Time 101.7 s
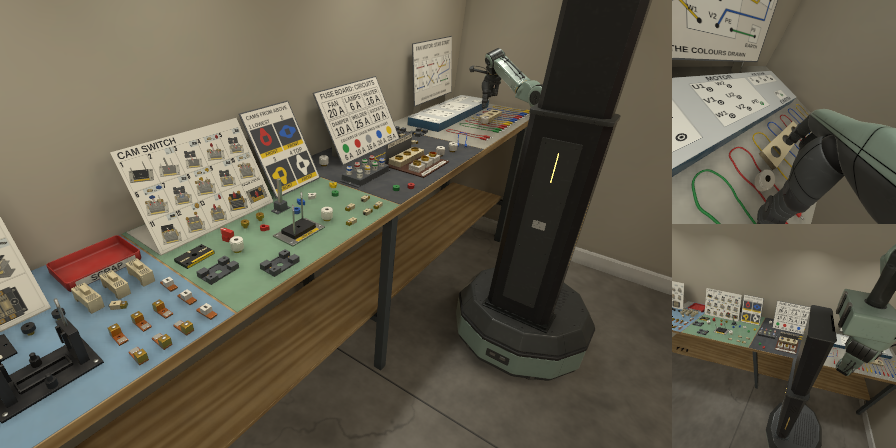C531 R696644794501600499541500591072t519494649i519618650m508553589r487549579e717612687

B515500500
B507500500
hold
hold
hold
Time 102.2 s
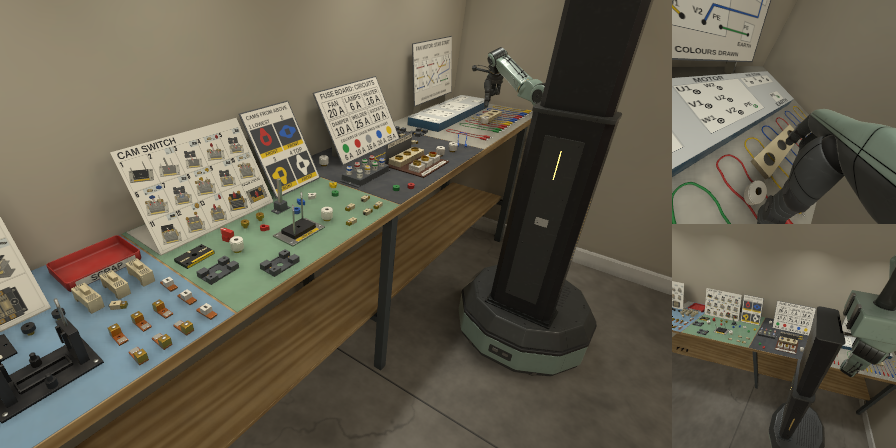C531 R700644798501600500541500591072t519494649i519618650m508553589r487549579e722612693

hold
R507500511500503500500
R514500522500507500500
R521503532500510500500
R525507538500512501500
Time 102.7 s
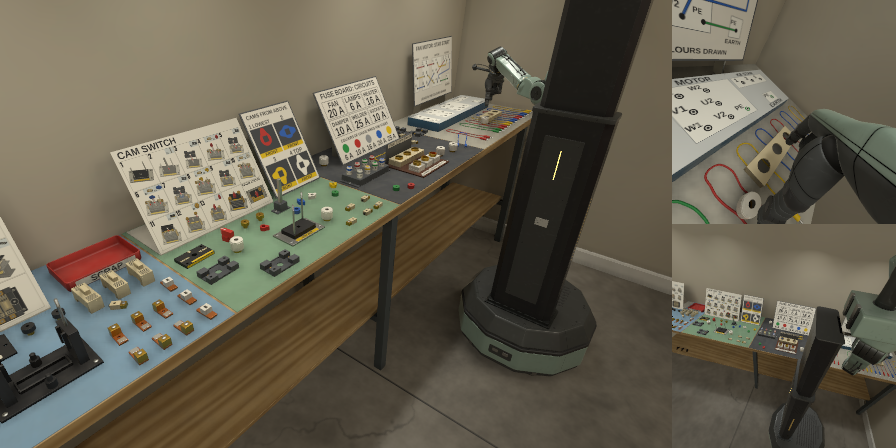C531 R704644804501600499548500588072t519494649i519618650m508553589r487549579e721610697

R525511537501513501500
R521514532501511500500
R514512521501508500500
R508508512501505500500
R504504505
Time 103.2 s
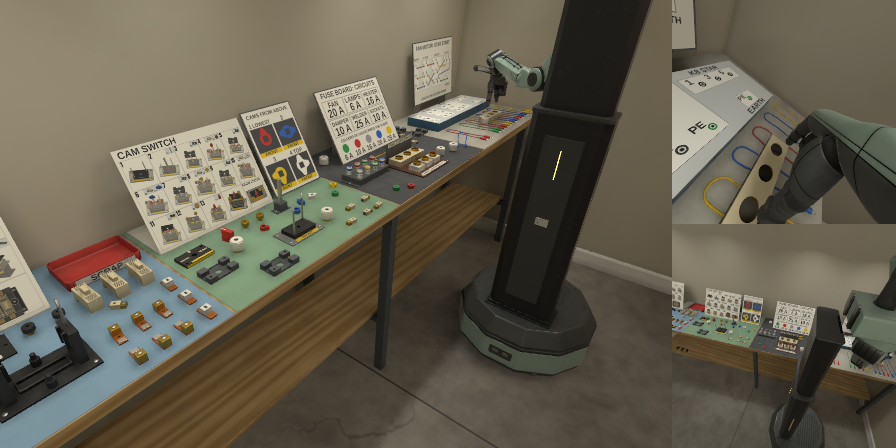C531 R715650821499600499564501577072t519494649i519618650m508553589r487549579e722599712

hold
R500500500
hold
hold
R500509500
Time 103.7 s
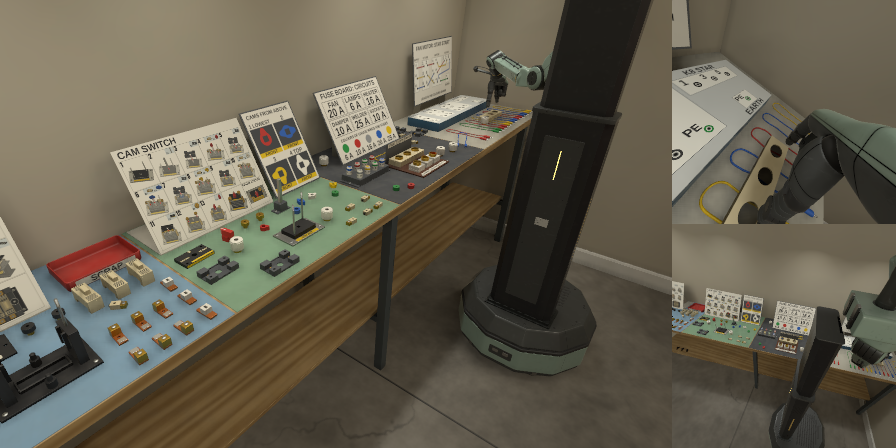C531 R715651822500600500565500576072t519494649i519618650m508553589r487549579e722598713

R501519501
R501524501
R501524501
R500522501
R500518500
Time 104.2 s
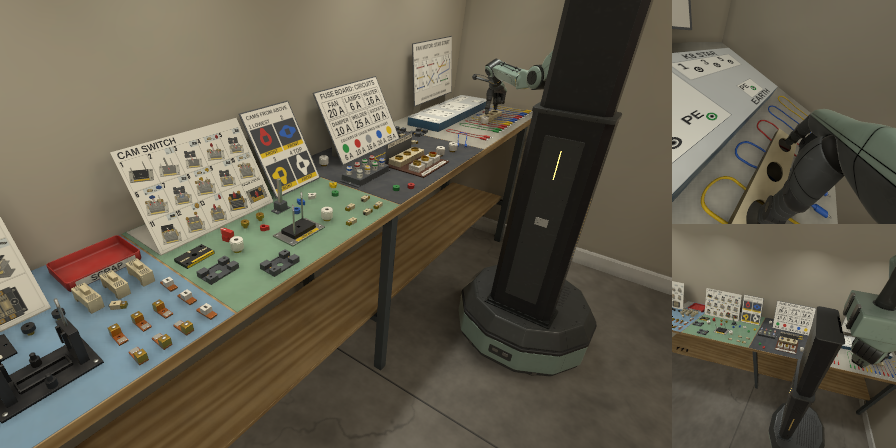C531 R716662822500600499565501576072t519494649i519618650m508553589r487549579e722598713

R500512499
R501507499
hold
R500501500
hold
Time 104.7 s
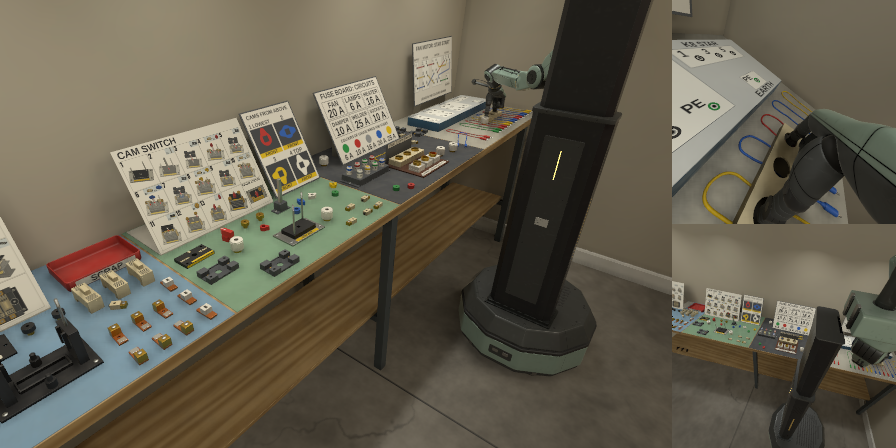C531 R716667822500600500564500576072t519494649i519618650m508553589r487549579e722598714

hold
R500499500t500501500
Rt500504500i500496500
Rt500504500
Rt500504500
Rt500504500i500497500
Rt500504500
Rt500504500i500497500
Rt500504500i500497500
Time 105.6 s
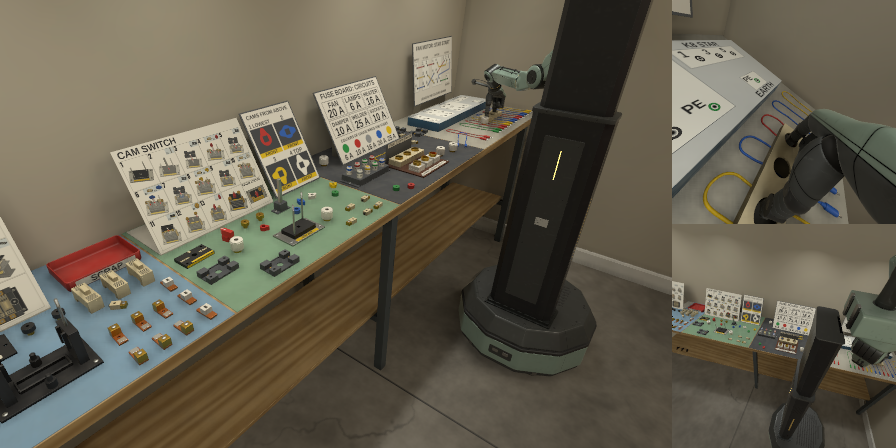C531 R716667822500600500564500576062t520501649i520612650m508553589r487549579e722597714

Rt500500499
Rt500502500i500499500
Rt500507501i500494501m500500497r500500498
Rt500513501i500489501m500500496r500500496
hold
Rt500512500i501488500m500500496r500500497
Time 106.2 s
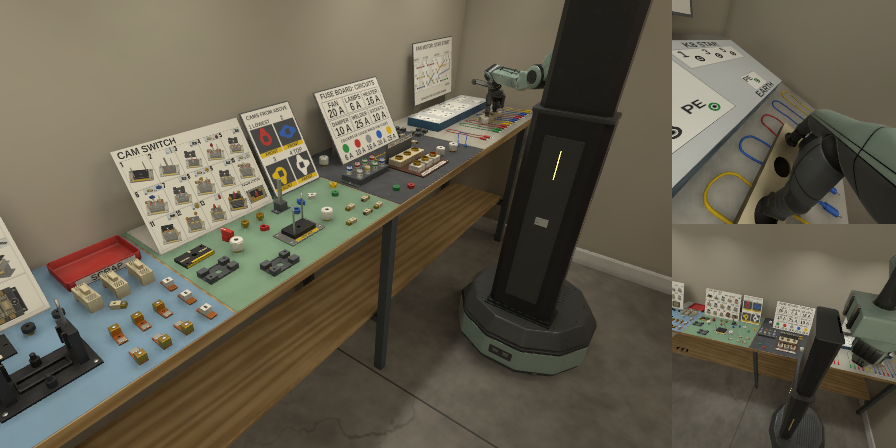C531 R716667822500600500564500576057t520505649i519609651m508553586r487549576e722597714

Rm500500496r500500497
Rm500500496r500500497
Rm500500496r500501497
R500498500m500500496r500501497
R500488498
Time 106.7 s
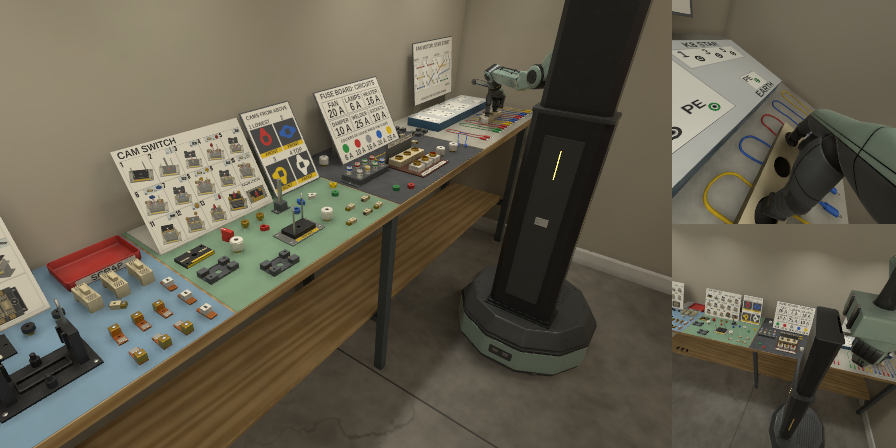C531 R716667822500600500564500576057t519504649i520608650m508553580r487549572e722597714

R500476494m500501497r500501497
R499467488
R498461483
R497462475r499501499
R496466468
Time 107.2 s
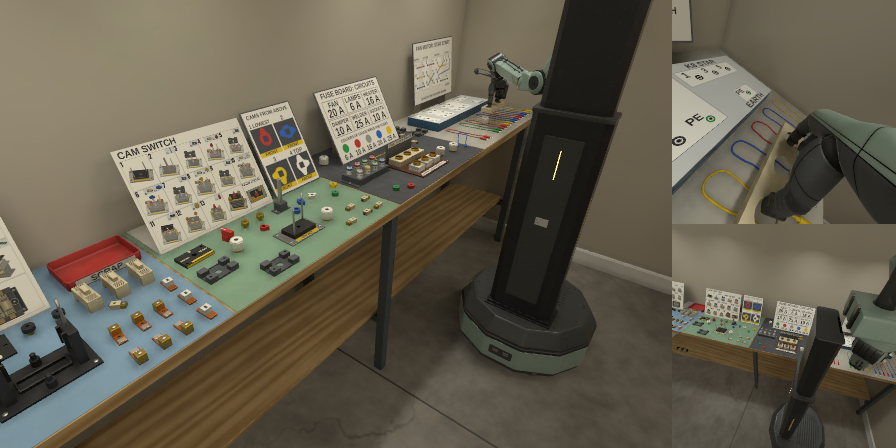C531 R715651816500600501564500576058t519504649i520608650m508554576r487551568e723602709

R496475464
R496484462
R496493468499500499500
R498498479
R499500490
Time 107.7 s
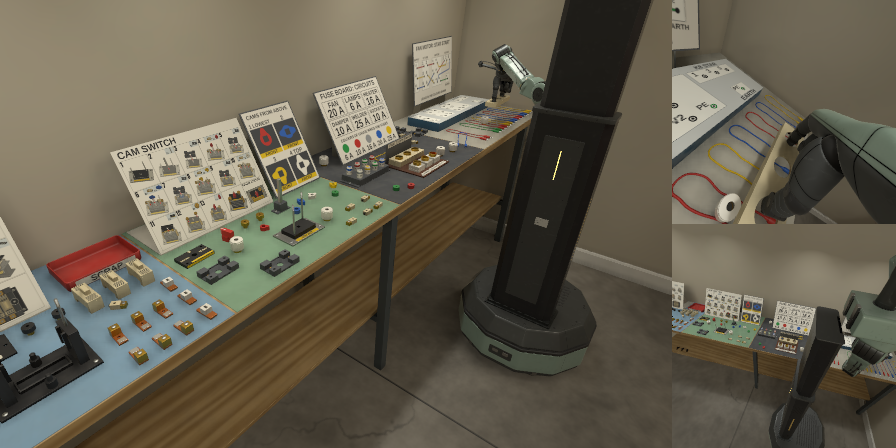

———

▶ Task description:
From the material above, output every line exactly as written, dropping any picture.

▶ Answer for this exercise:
Time 101.7 s
C531 R696644794501600499541500591072t519494649i519618650m508553589r487549579e717612687

B515500500
B507500500
hold
hold
hold
Time 102.2 s
C531 R700644798501600500541500591072t519494649i519618650m508553589r487549579e722612693

hold
R507500511500503500500
R514500522500507500500
R521503532500510500500
R525507538500512501500
Time 102.7 s
C531 R704644804501600499548500588072t519494649i519618650m508553589r487549579e721610697

R525511537501513501500
R521514532501511500500
R514512521501508500500
R508508512501505500500
R504504505
Time 103.2 s
C531 R715650821499600499564501577072t519494649i519618650m508553589r487549579e722599712

hold
R500500500
hold
hold
R500509500
Time 103.7 s
C531 R715651822500600500565500576072t519494649i519618650m508553589r487549579e722598713

R501519501
R501524501
R501524501
R500522501
R500518500
Time 104.2 s
C531 R716662822500600499565501576072t519494649i519618650m508553589r487549579e722598713

R500512499
R501507499
hold
R500501500
hold
Time 104.7 s
C531 R716667822500600500564500576072t519494649i519618650m508553589r487549579e722598714

hold
R500499500t500501500
Rt500504500i500496500
Rt500504500
Rt500504500
Rt500504500i500497500
Rt500504500
Rt500504500i500497500
Rt500504500i500497500
Time 105.6 s
C531 R716667822500600500564500576062t520501649i520612650m508553589r487549579e722597714

Rt500500499
Rt500502500i500499500
Rt500507501i500494501m500500497r500500498
Rt500513501i500489501m500500496r500500496
hold
Rt500512500i501488500m500500496r500500497
Time 106.2 s
C531 R716667822500600500564500576057t520505649i519609651m508553586r487549576e722597714

Rm500500496r500500497
Rm500500496r500500497
Rm500500496r500501497
R500498500m500500496r500501497
R500488498
Time 106.7 s
C531 R716667822500600500564500576057t519504649i520608650m508553580r487549572e722597714

R500476494m500501497r500501497
R499467488
R498461483
R497462475r499501499
R496466468
Time 107.2 s
C531 R715651816500600501564500576058t519504649i520608650m508554576r487551568e723602709

R496475464
R496484462
R496493468499500499500
R498498479
R499500490
Time 107.7 s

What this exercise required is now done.